*Finally managed to make some time to write a blog post this term. Looking forward to getting back into blogging more frequently.
Ian Goodfellow introduced GANs in 2014, and since then they have shown incredible quality in the generation of images.
How do GANs work?
GANs consist of two competing networks – a generator (G) and a discriminator (D). G generates synthetic data from some noise with the goal of fooling D into thinking it’s real data. D has to discriminate whether a given sample is real or fake. It is this simple tussle between these two networks that make GANs so powerful.

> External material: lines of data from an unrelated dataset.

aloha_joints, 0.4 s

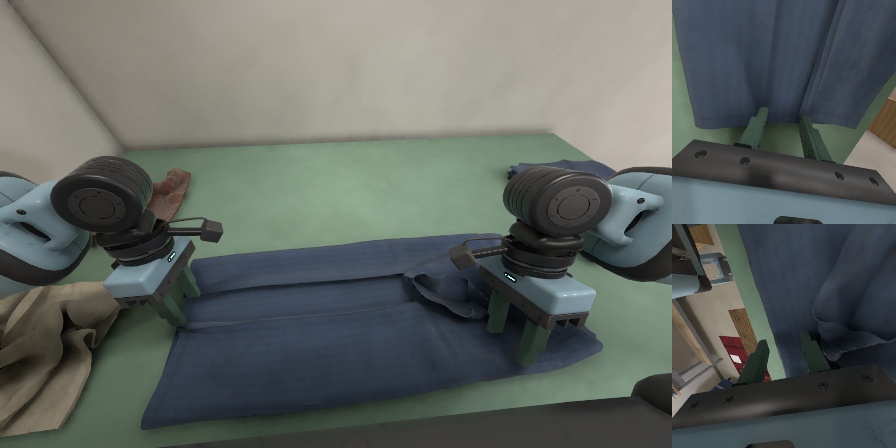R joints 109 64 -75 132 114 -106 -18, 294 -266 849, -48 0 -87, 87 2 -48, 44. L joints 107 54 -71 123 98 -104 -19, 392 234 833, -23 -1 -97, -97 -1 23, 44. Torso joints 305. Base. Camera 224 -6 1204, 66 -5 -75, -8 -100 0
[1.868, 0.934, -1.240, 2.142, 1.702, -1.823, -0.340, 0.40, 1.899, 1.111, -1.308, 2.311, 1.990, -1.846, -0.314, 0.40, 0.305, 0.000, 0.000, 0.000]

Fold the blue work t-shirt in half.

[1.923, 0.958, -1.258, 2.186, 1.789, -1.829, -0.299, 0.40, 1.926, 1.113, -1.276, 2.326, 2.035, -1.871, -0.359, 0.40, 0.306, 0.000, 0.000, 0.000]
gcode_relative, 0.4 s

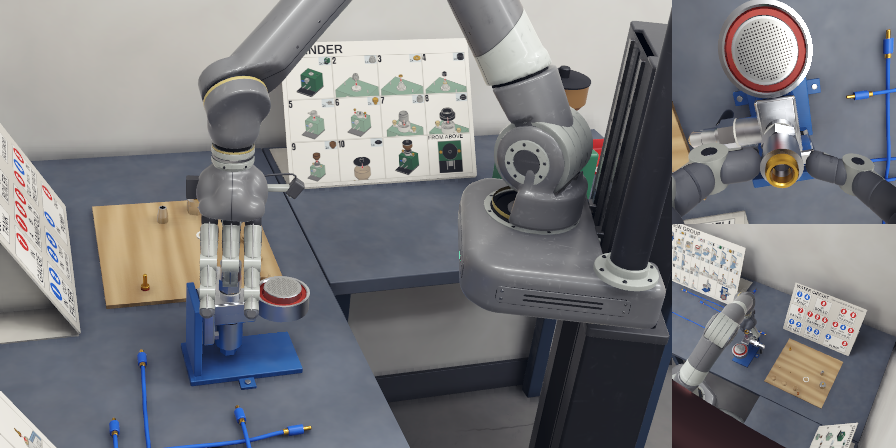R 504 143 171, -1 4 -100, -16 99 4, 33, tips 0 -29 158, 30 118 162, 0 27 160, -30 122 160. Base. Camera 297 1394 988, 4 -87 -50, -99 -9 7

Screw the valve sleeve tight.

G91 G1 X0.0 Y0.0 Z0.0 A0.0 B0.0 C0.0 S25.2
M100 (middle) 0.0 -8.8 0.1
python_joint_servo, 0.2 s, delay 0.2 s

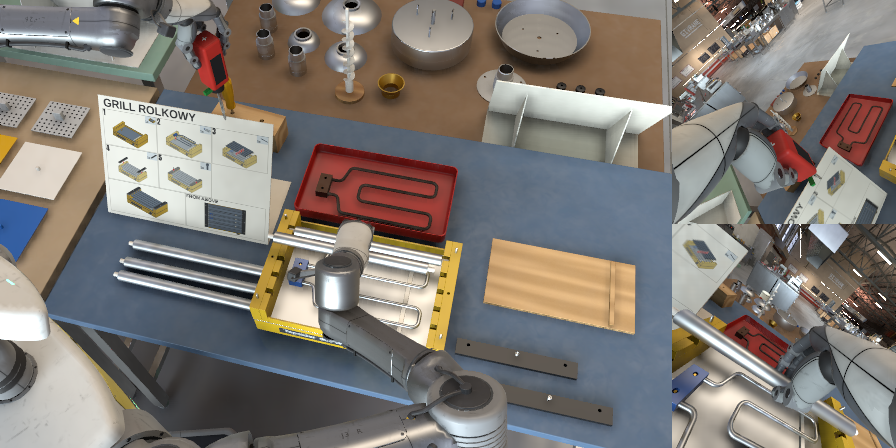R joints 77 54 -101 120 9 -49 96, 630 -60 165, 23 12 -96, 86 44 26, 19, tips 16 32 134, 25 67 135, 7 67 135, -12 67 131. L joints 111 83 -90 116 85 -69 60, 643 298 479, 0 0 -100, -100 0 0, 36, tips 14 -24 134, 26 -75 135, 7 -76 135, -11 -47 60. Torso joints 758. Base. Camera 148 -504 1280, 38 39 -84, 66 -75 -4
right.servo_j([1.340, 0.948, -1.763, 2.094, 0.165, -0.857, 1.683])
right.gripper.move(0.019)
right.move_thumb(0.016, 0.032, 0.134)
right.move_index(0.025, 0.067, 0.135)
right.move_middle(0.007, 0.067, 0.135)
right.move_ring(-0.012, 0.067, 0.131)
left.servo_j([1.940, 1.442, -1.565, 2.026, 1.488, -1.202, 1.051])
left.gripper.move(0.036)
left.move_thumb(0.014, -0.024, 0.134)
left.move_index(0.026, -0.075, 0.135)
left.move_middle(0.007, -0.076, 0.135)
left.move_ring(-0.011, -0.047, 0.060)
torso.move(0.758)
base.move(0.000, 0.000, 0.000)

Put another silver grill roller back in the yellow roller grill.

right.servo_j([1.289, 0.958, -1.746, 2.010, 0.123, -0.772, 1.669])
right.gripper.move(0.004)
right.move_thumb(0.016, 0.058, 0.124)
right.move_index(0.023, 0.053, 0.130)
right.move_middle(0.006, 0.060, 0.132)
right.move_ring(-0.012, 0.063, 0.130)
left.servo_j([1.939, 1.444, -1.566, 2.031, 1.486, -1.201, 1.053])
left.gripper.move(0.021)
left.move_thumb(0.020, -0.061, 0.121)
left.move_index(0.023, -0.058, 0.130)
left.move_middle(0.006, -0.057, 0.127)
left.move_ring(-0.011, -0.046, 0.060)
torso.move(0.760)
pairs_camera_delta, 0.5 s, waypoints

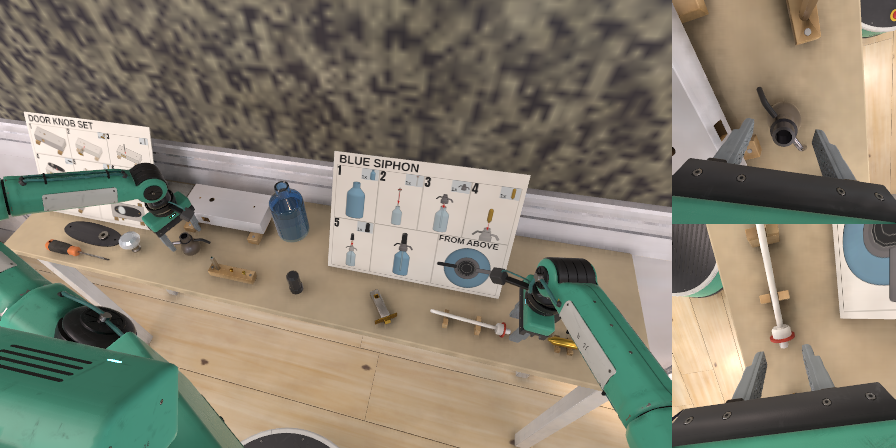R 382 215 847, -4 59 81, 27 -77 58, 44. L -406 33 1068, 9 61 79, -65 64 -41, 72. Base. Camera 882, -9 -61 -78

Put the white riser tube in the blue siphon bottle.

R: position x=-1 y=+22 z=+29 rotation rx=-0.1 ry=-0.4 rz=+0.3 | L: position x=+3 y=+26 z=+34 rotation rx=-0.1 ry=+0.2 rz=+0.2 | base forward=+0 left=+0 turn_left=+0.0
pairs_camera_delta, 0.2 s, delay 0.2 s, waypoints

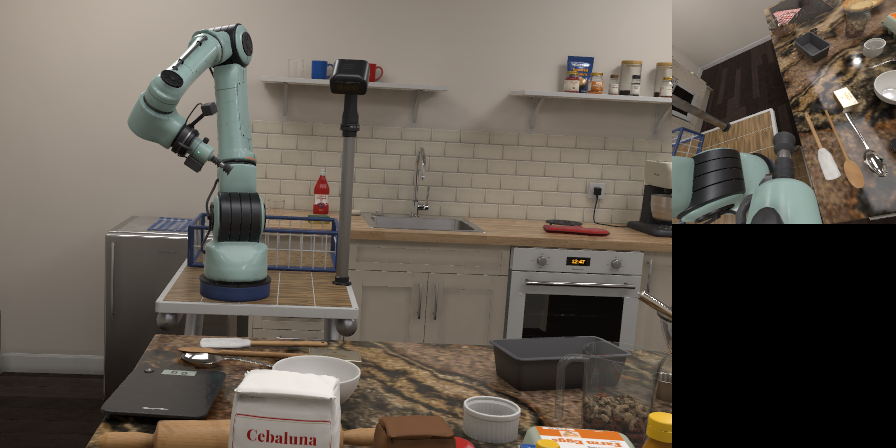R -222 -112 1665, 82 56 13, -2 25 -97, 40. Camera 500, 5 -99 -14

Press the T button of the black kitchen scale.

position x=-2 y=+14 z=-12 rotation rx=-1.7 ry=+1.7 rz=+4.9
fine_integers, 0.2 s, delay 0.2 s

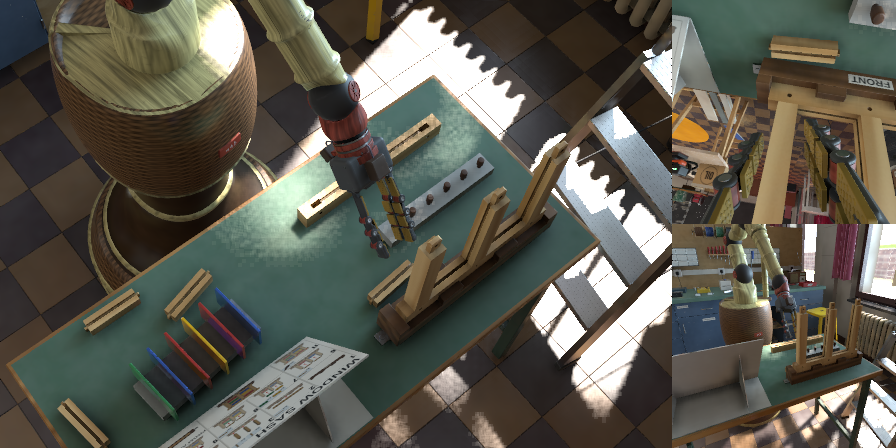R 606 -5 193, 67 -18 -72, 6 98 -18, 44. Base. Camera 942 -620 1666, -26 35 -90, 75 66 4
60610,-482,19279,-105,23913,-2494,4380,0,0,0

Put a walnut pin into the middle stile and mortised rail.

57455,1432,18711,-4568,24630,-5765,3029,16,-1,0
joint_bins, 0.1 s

Why do we care about GANs?
The beauty of GANs lies in the fact that you don’t have to come up with a loss function – the network critics itself and given enough time; the AI can generate anything you expect of it.
The advantage of this min-max setup is that this generative approach is not dependent on a stringent loss function – the goal of each network is to fool the other, not to imitate some pre-defined dataset which can introduce unwanted biases.
You can also train conditional GANs to give specific kind of data – for, e.g., pictures of men under 40 wearing a fedora or text of people with Alzheimer’s talking to their caregivers.
GANs for text
GANs (or any networks requiring some backpropagation) struggle when it comes to working with discrete observed or latent structures like text. Because you can’t differentiate through discrete elements, you have to use some approximation like REINFORCE to backpropagate or represent your discrete components in some continuous representation (ours).
One of the current states of art GANs for text generation papers (based on BLEU scores), Adversarial Generation of Natural Language, uses the probability distribution over text tokens (Softmax approximation) to represent the output of their G and 1-hot vectors to represent the real data. The figure below sums up their approach succinctly –
We hypothesize that training GANs to generate word2vec vectors instead of discrete tokens can produce better text because:
- Semantic and syntactic information is embedded in this real-valued space itself.
- Our structure will be vocabulary-size agnostic as the GAN structure can be static when new words are added – so you don’t need to fiddle with the dimensions of your network with your ever-adapting vocabulary.
- Given the nature of the word2vec space, we can expect an interesting variety of possibly similar generated sentences.
- No approximation needed in the GAN training phase as the output of G is a sequence of word2vec vectors that are fed directly to D.
As seen in the figure above, we use some random Gaussian noise as input to our G, which gives a sequence of word2vec vectors. The real data is mapped to a series of vectors using a pre-trained word2vec model. These vectors are stacked on top of each other, normalized and then treated as you would for images. The samples are sent to D which determines if a given sample is real or fake. Because the primary GAN structure stays the same – we use the same loss function from Goodfellow’s original paper.
During inference, and intermittently during training, we map these samples of generated word2vec vectors to their closest neighbor using cosine similarity on the pre-trained word2vec vocab-dictionary. This mapping is the crux of the network – it’s where the AI creates text.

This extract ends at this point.